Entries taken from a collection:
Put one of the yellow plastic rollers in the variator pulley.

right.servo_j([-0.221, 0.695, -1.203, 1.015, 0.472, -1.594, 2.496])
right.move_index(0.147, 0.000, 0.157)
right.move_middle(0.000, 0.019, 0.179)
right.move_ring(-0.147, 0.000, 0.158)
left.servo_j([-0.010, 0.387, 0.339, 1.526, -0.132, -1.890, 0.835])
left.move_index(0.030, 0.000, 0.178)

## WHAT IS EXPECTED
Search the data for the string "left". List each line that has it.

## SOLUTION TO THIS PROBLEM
left.servo_j([-0.010, 0.387, 0.339, 1.526, -0.132, -1.890, 0.835])
left.move_index(0.030, 0.000, 0.178)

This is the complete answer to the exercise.